Here a description of the problem in a message from Giuseppe (in the ticket):
the problem occurred also in other cloud testbeds. Joining the effort with the local experts, we found the problem. In the lines of the condor_startup.sh I reported, there is a call to condor_master: - if the condor_master is ok, a pid file is created immediatly and the rest of the condor_startup.sh stays alive until the pid exists - if the condor_master is not creating the pid for some reason, after 5 seconds, the condor_startup.sh script consider the life of the condor_master ended and proceed to the end of the script causing the termination with no error of the pilot itself. Now: why the condor_master does not create the pidfile?
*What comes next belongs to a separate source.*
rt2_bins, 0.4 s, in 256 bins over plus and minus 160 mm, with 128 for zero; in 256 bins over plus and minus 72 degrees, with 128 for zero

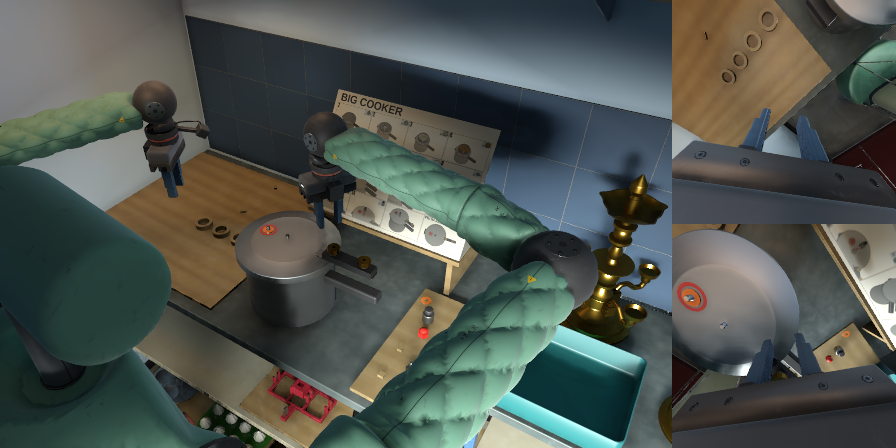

The reason is that it asks a hostname resolution and, if it fails, it retries every 3 seconds, 40 times, before going ahead. 120 seconds is much more of th 5 seconds wait set for the pid creation... On the other hand, at least in the cloud environment, it happens that the hostname resolution does not make much sense, so any call to `hostname -f` does not give good results. Just adding in the /etc/hosts a line for the hostname resolution, it fixes the problem. From our side, we can patch the problem. From the glidein side, it would be better at least: - to avoid such a strong requirement for hostname resolution - in any case, to be able to log and report at higher lever if the condor_master is stuck somewhere (launching a process in background and pretending to be perfectly working without much checks does not seems to me a good practice anyway)
I think if could be good to extend the timeout to 3/5 min if as it seems condor_master is starting up fine after timing out the name resolution.
And at least a meaningful error message should be reported back when the condor startup times out and the glidein is aborted.